Fulham Finances: Summing up
Concluding b+w geezer’s Fulham Finances series:
Fulham’s finances – thoughts arising
My reports on Fulham’s accounts have tried to keep my own views out of it, partly because I was forming them as I went along. This last bit is different — a personal summing up.
Two familiar theories about Fulham’s finances are polar opposites. The first, a regular theme of Private Eye magazine, is that the Club is a bottomless pit into which Mr Al Fayed pours money he will never see again — a huge extravagance. The Eye has never cared for our Chairman and jeers at him annually for spending so much on Fulham, quoting gleefully from the Accounts.
The opposite theory implies that the likes of Private Eye are naive — an unusual accusation to make of that organ — and that FFC will eventually be a good business investment. It is hinted sagely that `creative accounting’ hides the true picture, and with all that Sky money, the Chairman must be onto a winner really. No evidence is ever given to support this guesswork for the following reason.
In the case of a premiership football club (any club) its chief cost and its main sources of income would be impossible to cloud in accounting mystery even if anyone wanted to. I refer to players’ wages, matchday attendances and, above all, income from broadcasting. Common knowledge among all clubs, and analysed annually by Deloitte, these three realities underpin why the Premiership hasn’t paid off yet for Fulham. No amount of `creativity’ could make the bottom line positive as things stand.
Accepting that Private Eye is cruel but true about the past, may the opposite view be a pointer to the future?

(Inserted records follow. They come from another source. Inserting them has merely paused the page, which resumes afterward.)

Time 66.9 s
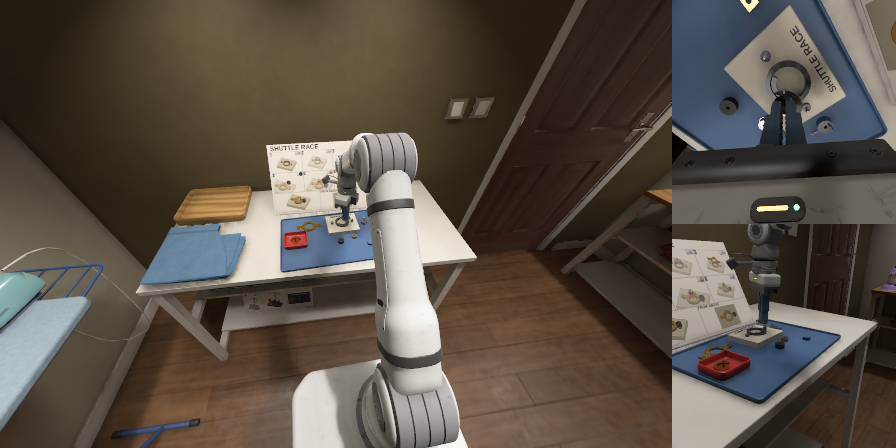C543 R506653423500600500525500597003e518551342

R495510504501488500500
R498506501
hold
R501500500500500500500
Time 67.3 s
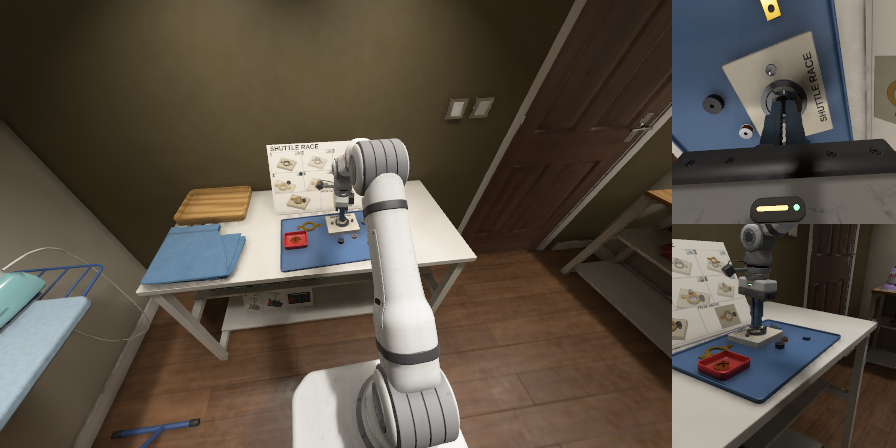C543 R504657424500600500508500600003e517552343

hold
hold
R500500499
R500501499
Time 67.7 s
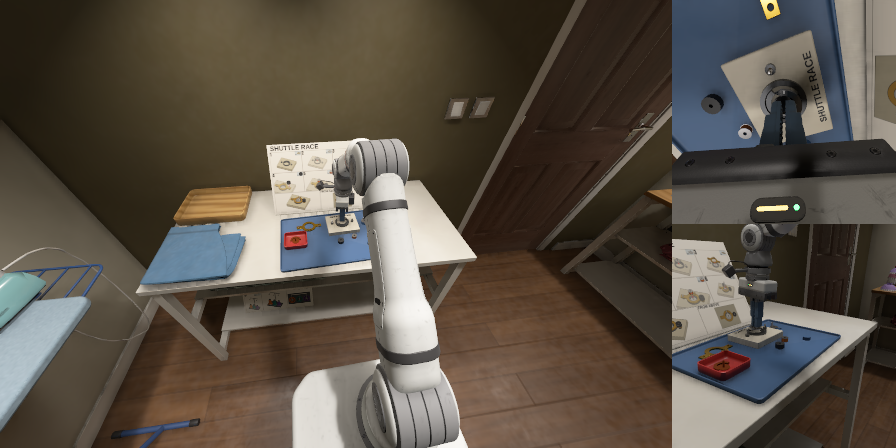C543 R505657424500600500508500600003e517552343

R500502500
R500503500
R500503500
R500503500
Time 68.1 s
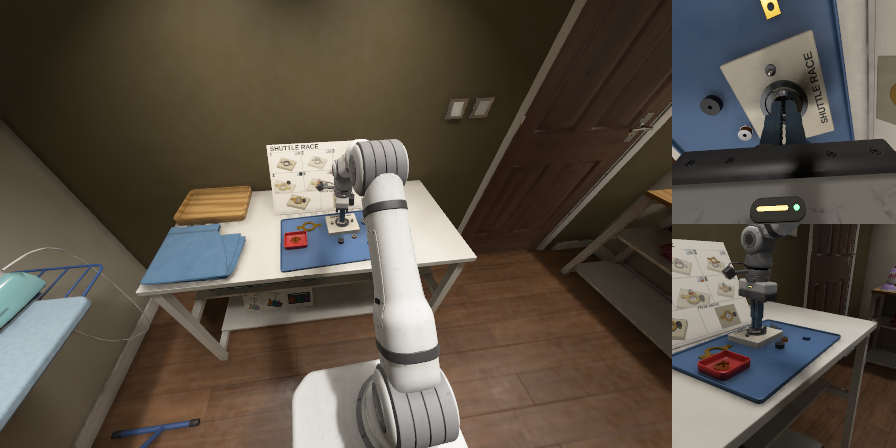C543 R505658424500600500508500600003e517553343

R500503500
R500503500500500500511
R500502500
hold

In Blackburn’s latest accounts, its Chairman writes:
“The new television deal kicks in from July 2007 and it potentially transforms our business. Turnover of £40m+ could increase to £50m+. This would enable us to better service our debt and invest in the team. It will depend, however, on our ability to maintain wages around the current level, in which case the percentage will fall from the somewhat unhealthy 75-80% to a more sensible 65%. Of course, this will depend in turn, on what the other nineteen clubs do.”
For Blackburn read Fulham and about half a dozen other clubs. Wages are the key — transfer fees too, but at least you can receive those as well as pay them out, where wages are pure irrecoverable cost. The extra £10 million will not prove significant on its own if wages immediately consume 75-80% of it.
So where does hope lie to improve Fulham’s finances? No single thing that’s realistic, in my opinion, but a combination of the following:
- increased demand, leading to the ability to fill the ground without heavy discounts;
- this followed by an increase in capacity to 28,000-ish and selling that out at full prices too.
- finishing much higher in the league, like Blackburn last season.
Add the residue of the new Sky money and add also an improvement in commercial income to match (again) Blackburn’s level, and the mix of all of these things would make our annual income reach £60 million-plus instead of £40m.
Keep in this division and keep plugging away and all of that may happen.
My series ends here. It is archived at http://cravencottagenewsround.wordpress.com/tag/fulham-finances/
Some very nice comments were made about my series of articles when this final episode was published on Tfi. It would be a bit naff to paste them into here, but I was grateful for them all the same. A number of people suggested that it must have taken a lot of work. Not really — once the task was broken into manageable chunks, a couple of hours a week sufficed, mainly. It would take even less effort to update in 12 months’ time, so if I don’t do that, I hope someone else will.